Appendix C Multimodal neural language model hyperparameters

We optimize a total of 11 hyperparameters of the log-bilinear model (LBL). Below we explain what these hyperparameters refer to.

The LBL model has two variants, an additive model where the image features are incorporated via an additive bias term, and a multiplicative that uses a factored weight tensor to control the interaction between modalities.

The goal of the LBL is to predict the next word given a sequence of words. The context size dictates the number of words in this sequence.

These are optimization parameters used during stochastic gradient learning of the LBL model parameters.
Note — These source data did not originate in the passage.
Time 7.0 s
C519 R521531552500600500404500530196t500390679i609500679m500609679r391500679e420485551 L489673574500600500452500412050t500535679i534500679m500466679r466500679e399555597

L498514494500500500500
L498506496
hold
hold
The optimization over learning rate is carried out in log-space, but the proposed learning rate is exponentiated before being passed to the training procedure.

This controls the size of the joint hidden representation for words and images.

Words are represented by feature embeddings rather than one-hot vectors. This is the dimensionality of the embedding.

A regularization parameter that determines the amount of dropout to be added to the hidden layer.

$\mathcal{L}_{2}$ regularization on the input and output weights respectively. Like the learning rate, these are optimized in log-space as they vary over several orders of magnitude.

The rank of the weight tensor. Only relevant for the multiplicative model.